ある幹部の左遷の話 その27
2007年 11月 21日
OさんとS次長は、担当営業のNと3人で客先に説明に行くことになった。その前に工程改ざんのことは一切言わないように示し合わせた。これが発覚すると、補償問題に発展しかねないからだ。その賠償はとんでもない金額になってしまう可能性が大きい。
当初Oさんは、客先に工程改ざんを正直に話すつもりでいたようだ。しかし、それは社内の高級幹部たちに反対され却下されていた。それも理解できることだ。正直に話したら、補償問題・信用問題、その他どんな問題が発生するか分からなかったからだ。

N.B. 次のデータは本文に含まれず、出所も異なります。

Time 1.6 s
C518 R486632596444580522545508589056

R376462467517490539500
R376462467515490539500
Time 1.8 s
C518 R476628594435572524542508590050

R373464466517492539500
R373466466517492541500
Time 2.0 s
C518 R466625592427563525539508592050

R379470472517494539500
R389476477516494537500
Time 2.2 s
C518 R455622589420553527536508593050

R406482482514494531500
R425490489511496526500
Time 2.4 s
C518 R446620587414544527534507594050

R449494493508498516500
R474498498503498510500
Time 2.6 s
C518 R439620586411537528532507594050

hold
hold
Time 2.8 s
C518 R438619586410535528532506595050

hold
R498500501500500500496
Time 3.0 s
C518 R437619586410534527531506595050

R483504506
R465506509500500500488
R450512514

3人は客先で示し合わせた理由を説明し、客先の倉庫に在庫してあった納入済みの製品の全量を回収し、ひとつひとつ確認作業をするということを約束し会社に帰ってきた。
とは言え、後はどうやって確認作業をするかどうかを考えなくてはならなかった。結局、ひとつひとつを人間の手で慎重に時間をかけて行う以外に方法は無かった。手で触ると問題のある製品は、すぐに分かったことが不幸中の幸いだった。

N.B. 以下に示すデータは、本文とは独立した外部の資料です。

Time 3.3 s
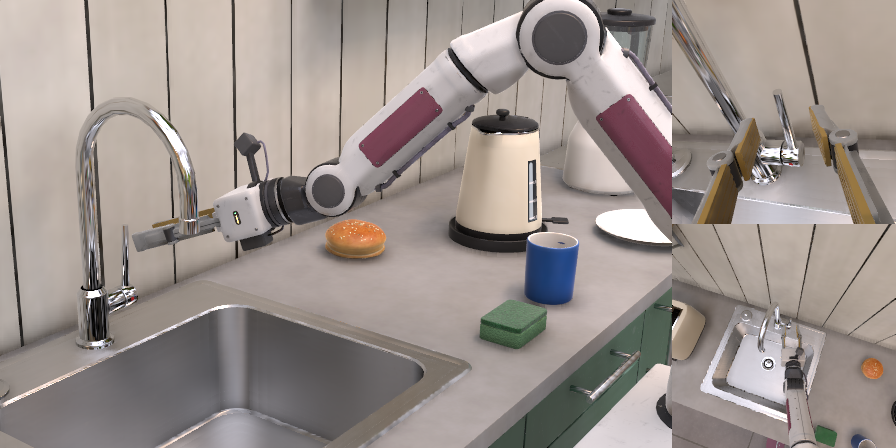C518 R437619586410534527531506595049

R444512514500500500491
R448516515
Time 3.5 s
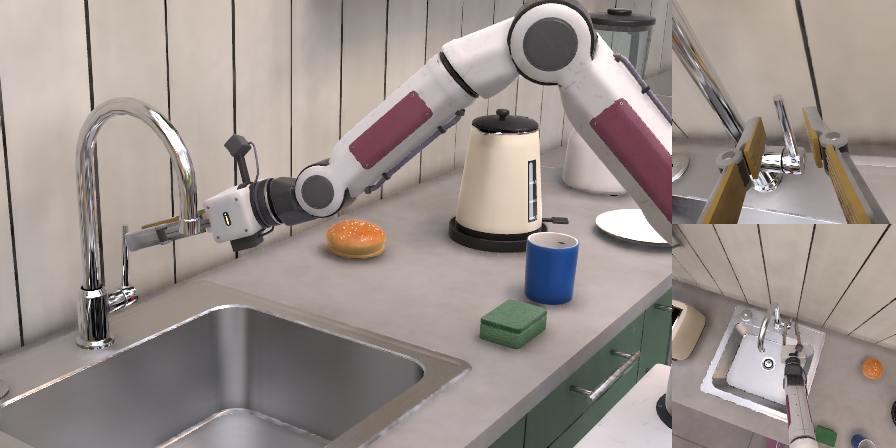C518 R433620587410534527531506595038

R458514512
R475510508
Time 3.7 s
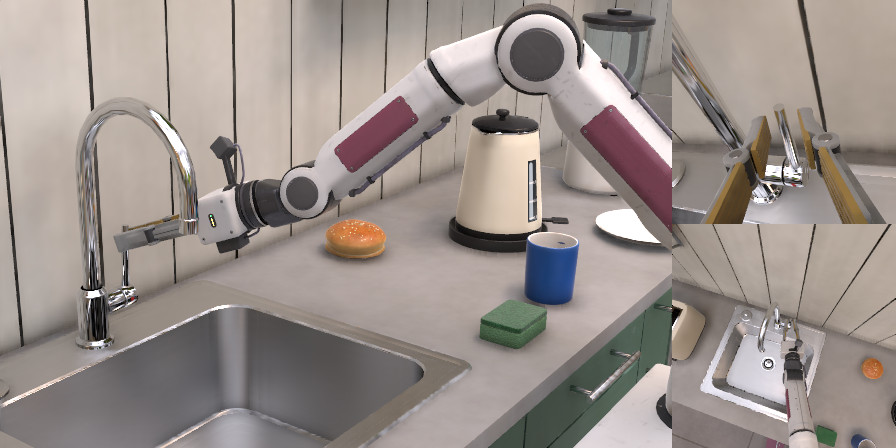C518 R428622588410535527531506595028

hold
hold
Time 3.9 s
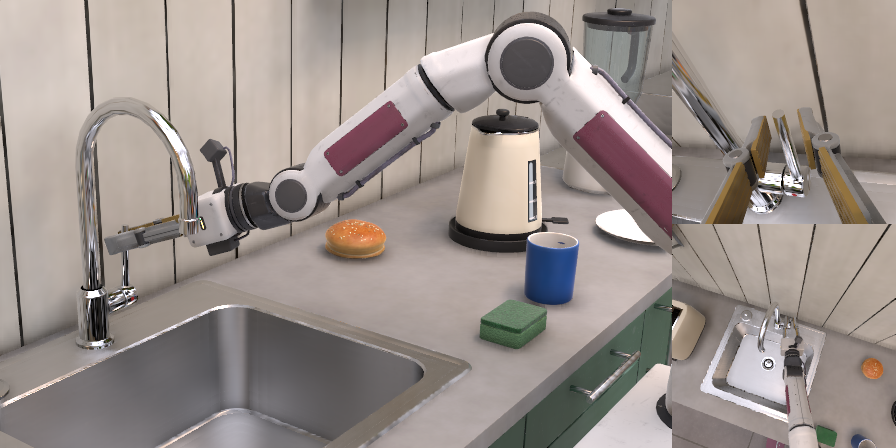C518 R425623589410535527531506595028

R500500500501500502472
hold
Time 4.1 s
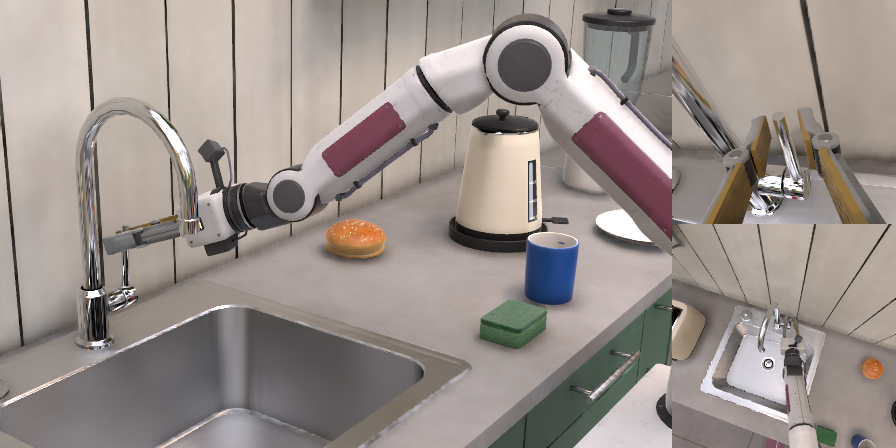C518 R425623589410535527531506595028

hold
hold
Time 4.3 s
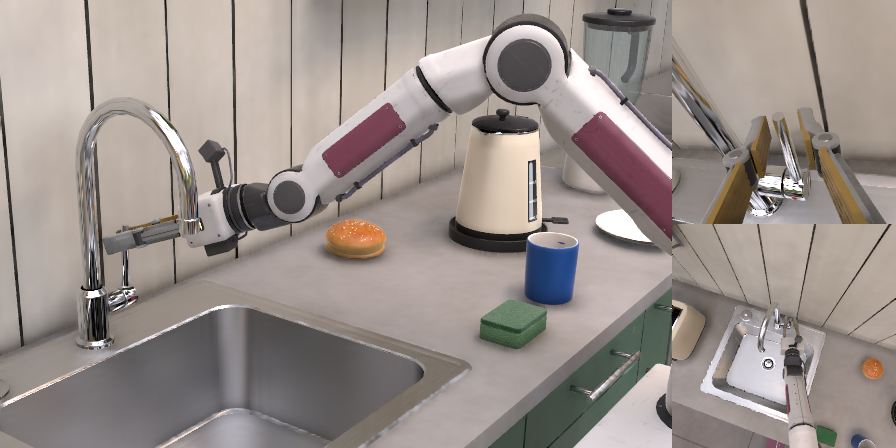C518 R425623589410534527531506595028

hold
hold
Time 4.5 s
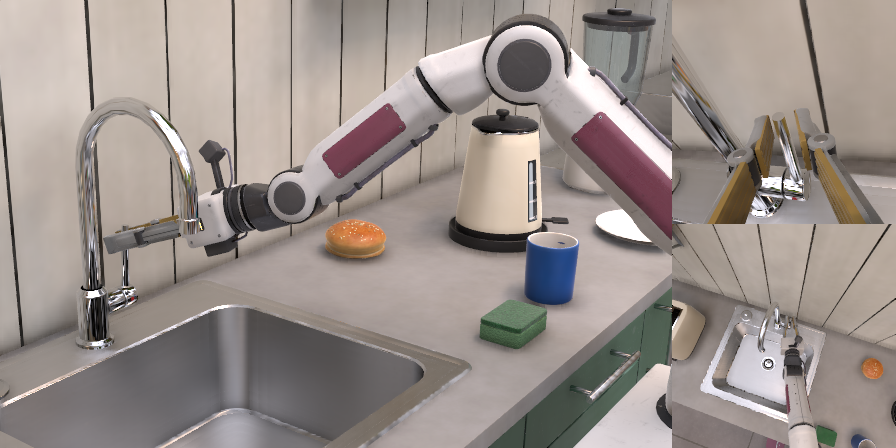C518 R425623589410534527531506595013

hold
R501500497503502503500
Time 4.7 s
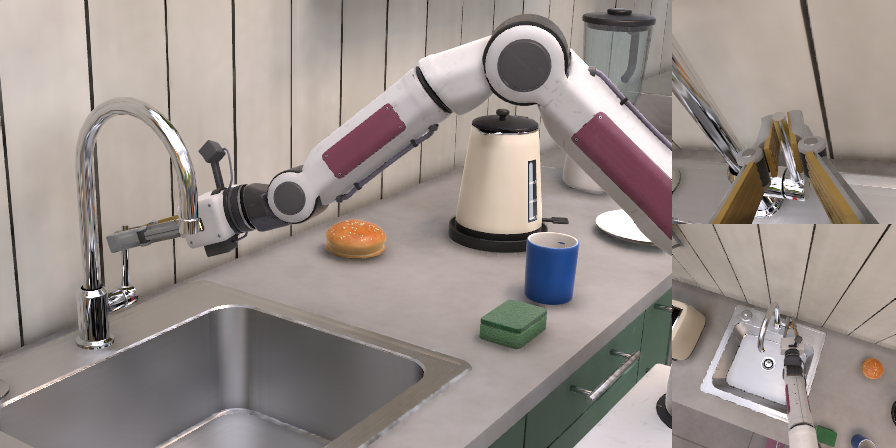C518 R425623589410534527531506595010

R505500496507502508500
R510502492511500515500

数千個の製品が戻され、全量が直ちに再検査された。そして、問題が出た製品は全て造り直し、再出荷されたのだ。客先とは大きな問題にならなかったのは、工程改ざんを隠し続けたからだ。つまり嘘を貫き通したことだ。
社長は問題が発覚したときに、「補償問題が発生すれば全財産を投げ打ってでも客先や最終エンドユーザーに全額補償する」と言っていた。それがどのような意味なのかは、幹部全員やこの仕事に係わってきた小生たちにとって理解できた。